How to Use A/B Testing to Increase Profits and Improve Product Metrics
Split testing is good, but you need to know how to use it. Colleagues from the IT company Wowmaking tell us how to form a hypothesis, test it, and interpret the results.
Product development is a constant search for answers to the questions what can be improved, what will help increase profits, and in which direction it is worth moving. The only correct way not to harm the product with changes is to conduct A/B tests and make decisions based on the received data.
IT product company Wowmaking has been creating mobile applications for about three years, which are downloaded by millions of users around the world. We constantly conduct A/B tests of our products and advertising campaigns, so we are ready to share our recommendations and examples.

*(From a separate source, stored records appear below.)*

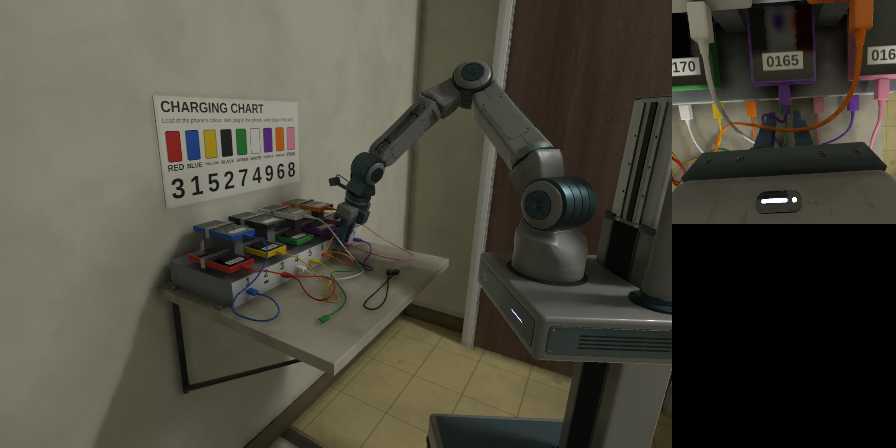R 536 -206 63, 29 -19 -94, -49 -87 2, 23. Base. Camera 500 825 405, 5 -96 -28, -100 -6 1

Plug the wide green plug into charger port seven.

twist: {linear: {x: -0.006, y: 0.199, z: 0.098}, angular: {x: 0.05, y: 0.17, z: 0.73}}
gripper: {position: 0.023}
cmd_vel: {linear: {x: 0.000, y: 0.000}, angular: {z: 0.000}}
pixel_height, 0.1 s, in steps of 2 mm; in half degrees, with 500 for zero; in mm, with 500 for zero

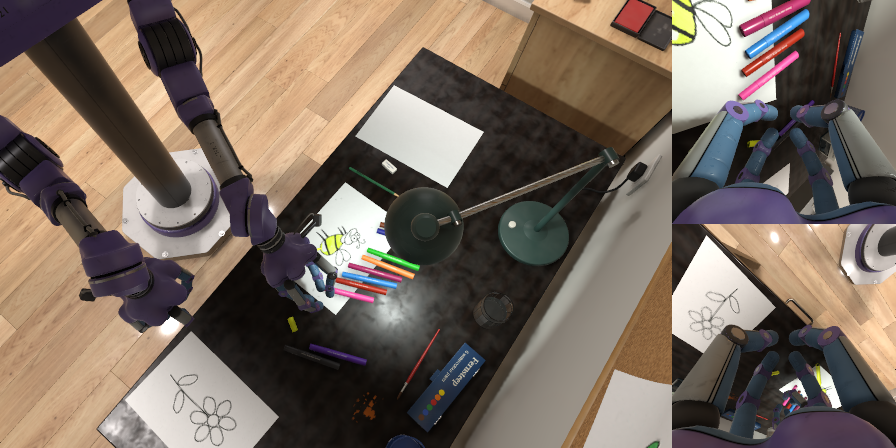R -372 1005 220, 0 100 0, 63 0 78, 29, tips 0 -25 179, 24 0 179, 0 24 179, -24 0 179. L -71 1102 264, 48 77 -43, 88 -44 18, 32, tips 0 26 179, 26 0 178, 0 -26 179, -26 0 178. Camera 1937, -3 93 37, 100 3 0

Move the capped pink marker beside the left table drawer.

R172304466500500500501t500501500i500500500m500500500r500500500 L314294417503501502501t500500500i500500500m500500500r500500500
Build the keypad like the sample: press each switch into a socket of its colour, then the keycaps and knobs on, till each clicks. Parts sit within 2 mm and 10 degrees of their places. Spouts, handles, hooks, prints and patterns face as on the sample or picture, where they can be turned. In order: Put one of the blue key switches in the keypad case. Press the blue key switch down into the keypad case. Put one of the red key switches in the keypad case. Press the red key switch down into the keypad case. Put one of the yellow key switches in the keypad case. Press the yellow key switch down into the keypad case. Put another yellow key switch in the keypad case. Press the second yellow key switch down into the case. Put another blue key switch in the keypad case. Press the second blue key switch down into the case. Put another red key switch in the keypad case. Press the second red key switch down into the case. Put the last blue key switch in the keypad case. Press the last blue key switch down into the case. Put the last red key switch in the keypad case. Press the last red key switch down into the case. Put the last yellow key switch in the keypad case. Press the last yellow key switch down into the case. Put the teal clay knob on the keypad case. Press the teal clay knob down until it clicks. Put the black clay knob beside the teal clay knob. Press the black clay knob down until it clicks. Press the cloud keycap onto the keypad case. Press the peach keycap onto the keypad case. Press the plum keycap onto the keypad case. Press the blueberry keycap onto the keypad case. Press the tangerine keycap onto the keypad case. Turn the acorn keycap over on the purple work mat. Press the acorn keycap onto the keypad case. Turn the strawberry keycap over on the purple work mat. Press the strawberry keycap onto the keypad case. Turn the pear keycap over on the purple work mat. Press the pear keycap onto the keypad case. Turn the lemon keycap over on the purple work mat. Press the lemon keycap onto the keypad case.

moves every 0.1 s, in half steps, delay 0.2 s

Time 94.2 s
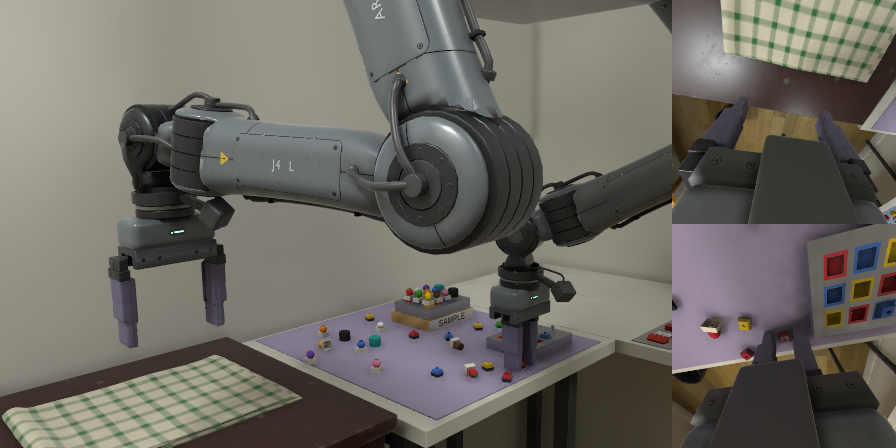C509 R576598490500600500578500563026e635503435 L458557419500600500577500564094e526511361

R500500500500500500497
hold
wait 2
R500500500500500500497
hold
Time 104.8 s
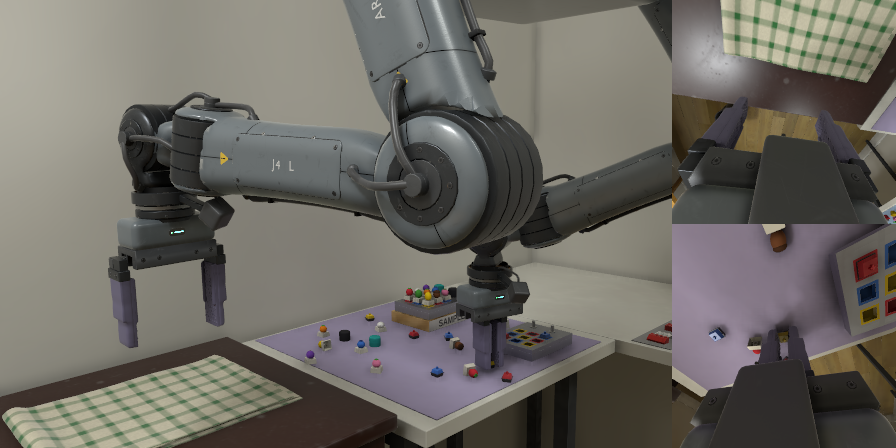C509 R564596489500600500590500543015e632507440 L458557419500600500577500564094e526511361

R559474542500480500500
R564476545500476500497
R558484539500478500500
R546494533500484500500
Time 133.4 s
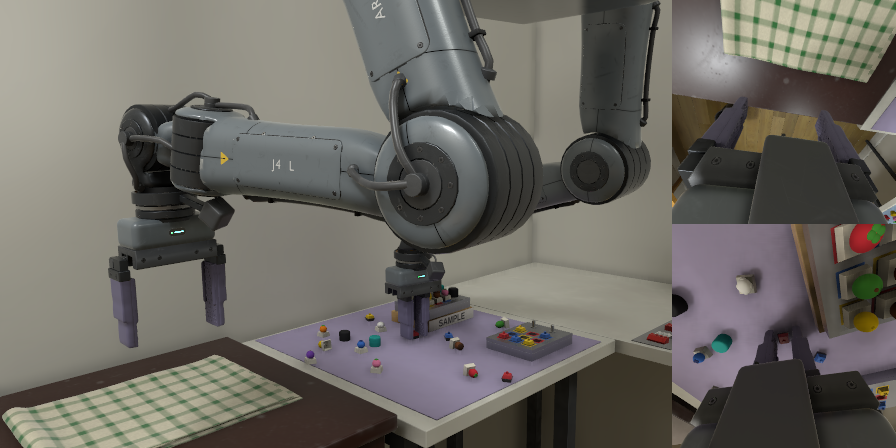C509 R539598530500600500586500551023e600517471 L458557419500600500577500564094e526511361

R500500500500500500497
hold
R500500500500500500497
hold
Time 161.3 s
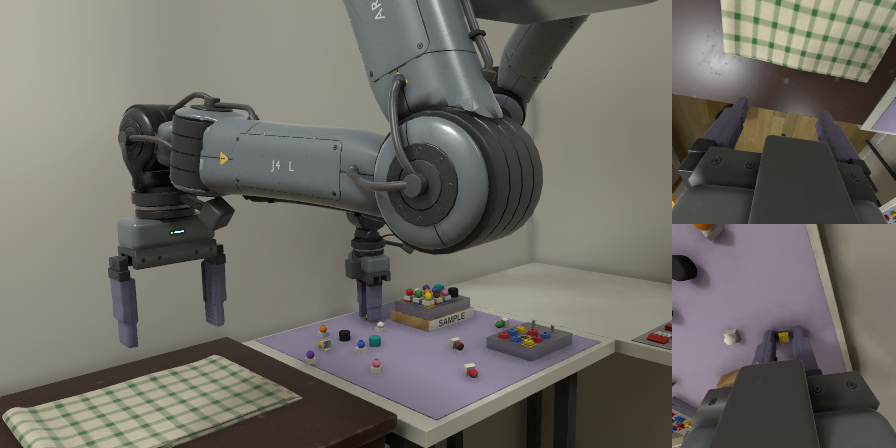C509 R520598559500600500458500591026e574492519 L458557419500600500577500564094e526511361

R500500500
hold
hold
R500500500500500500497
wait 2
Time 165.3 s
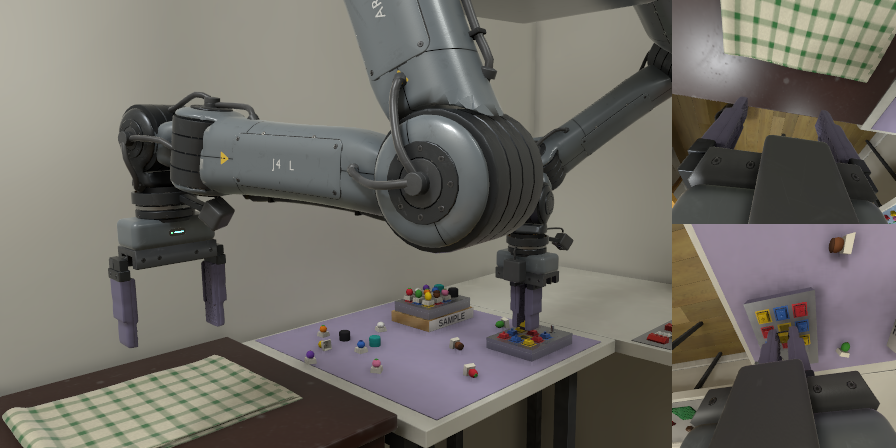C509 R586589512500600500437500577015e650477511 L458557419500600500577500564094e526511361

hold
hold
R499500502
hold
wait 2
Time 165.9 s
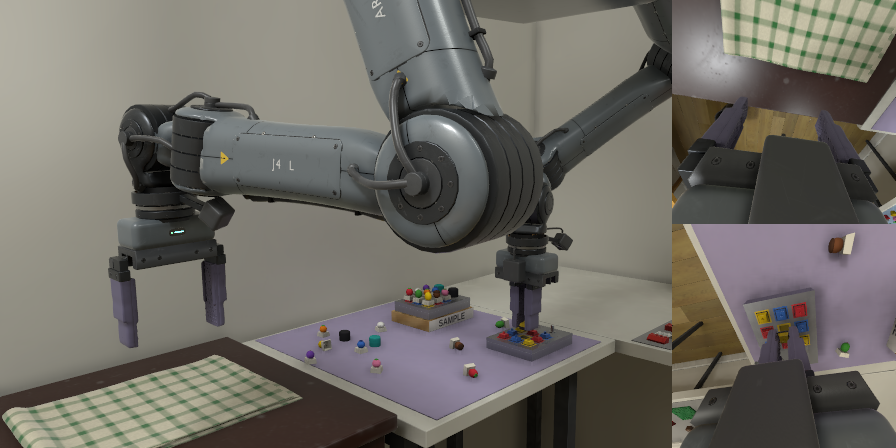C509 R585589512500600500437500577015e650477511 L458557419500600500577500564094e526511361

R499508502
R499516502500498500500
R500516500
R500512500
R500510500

What is the essence of A/B testing
Conducting A/B tests helps you compare different solutions that you plan to implement in a product and choose the most effective one. This method protects you from making decisions that will have negative consequences.

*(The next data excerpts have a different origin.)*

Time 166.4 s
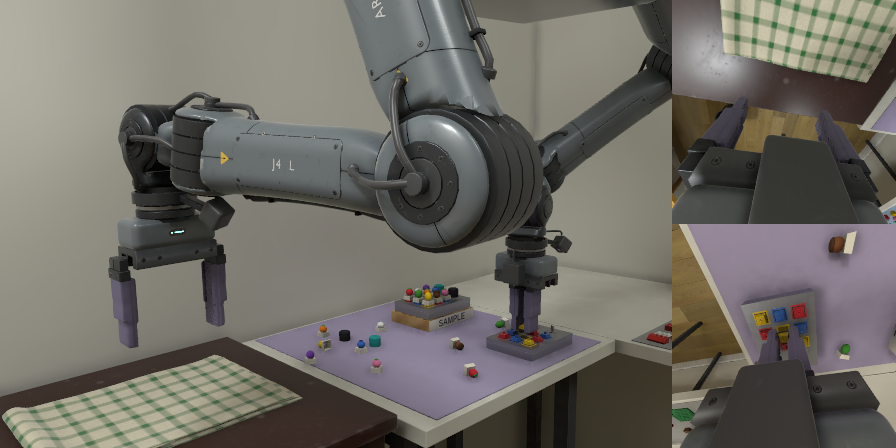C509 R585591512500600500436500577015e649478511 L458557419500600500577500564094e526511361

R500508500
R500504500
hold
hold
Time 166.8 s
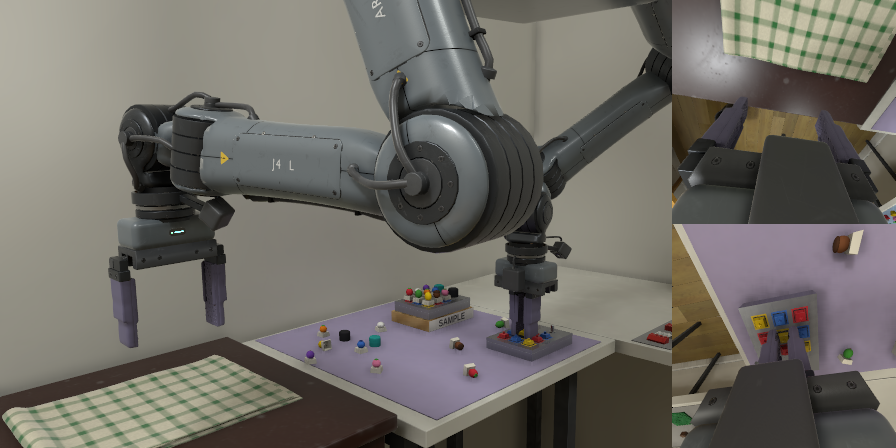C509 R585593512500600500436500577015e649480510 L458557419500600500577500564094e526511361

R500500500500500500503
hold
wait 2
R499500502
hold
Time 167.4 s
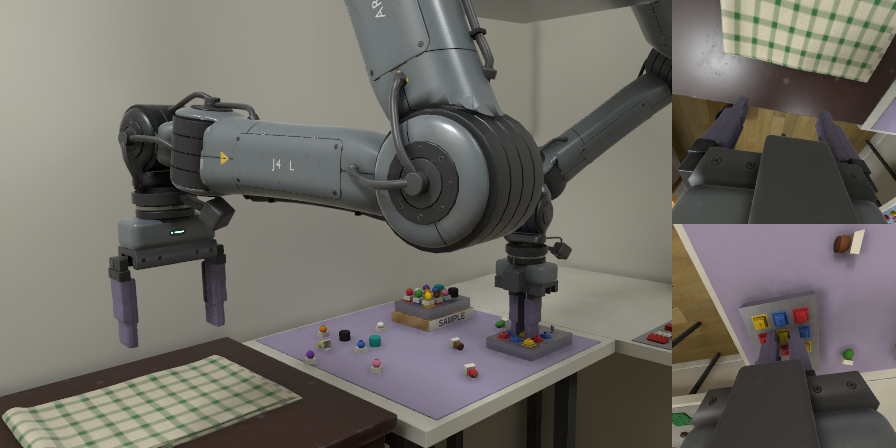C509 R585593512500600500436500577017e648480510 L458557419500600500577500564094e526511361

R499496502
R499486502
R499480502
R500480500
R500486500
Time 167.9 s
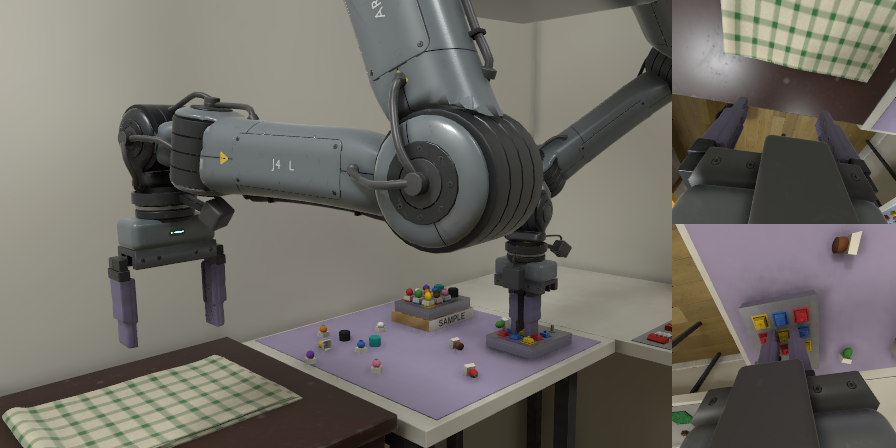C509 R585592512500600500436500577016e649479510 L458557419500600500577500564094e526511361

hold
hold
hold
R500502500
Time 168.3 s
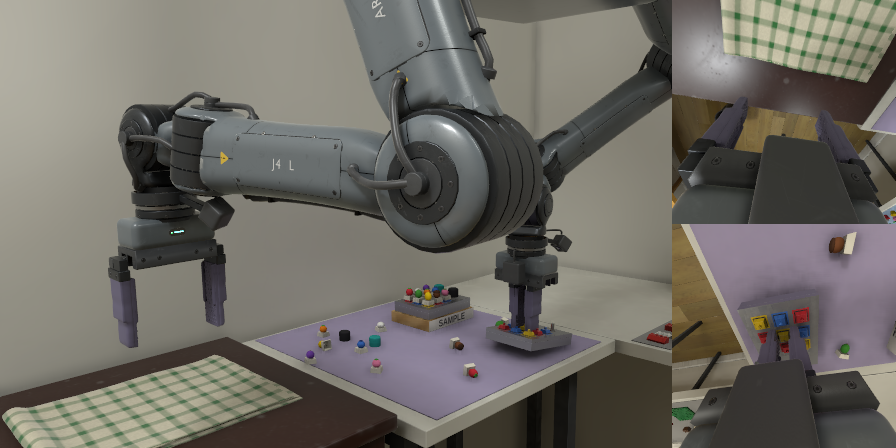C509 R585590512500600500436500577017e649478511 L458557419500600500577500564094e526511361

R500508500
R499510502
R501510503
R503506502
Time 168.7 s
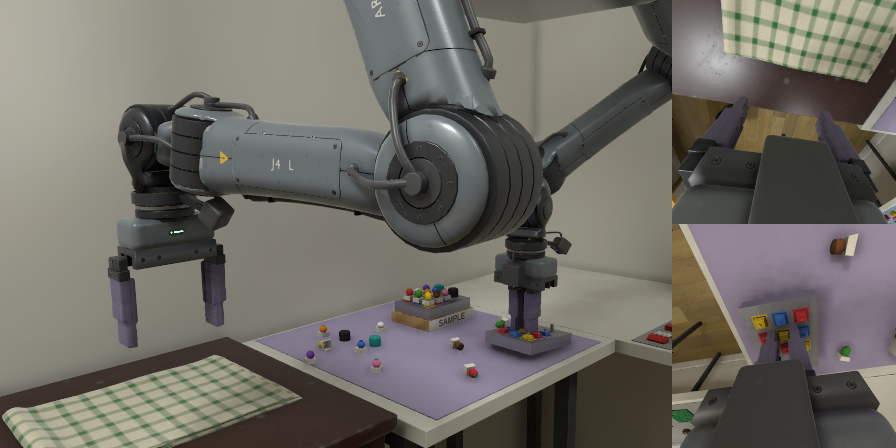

How do we A/B test products at Wowmaking? It looks like this. We prepare two options, for example, application icons, which differ in color: one in dark colors, the other in light ones. We show parts of the audience (for example, 20 thousand users) option A, the rest option B. We measure the indicators: how many users clicked on the light icon and how many click on the dark one. We analyze the results and decide which version of the icon is better to use.
Where to look for test ideas
Ideas are generated and tested on an ongoing basis. We have created a separate team whose goal is to deeply analyze the product, market, and users and develop ideas for testing. In addition, product teams generate product development ideas themselves and validate them with A/B tests.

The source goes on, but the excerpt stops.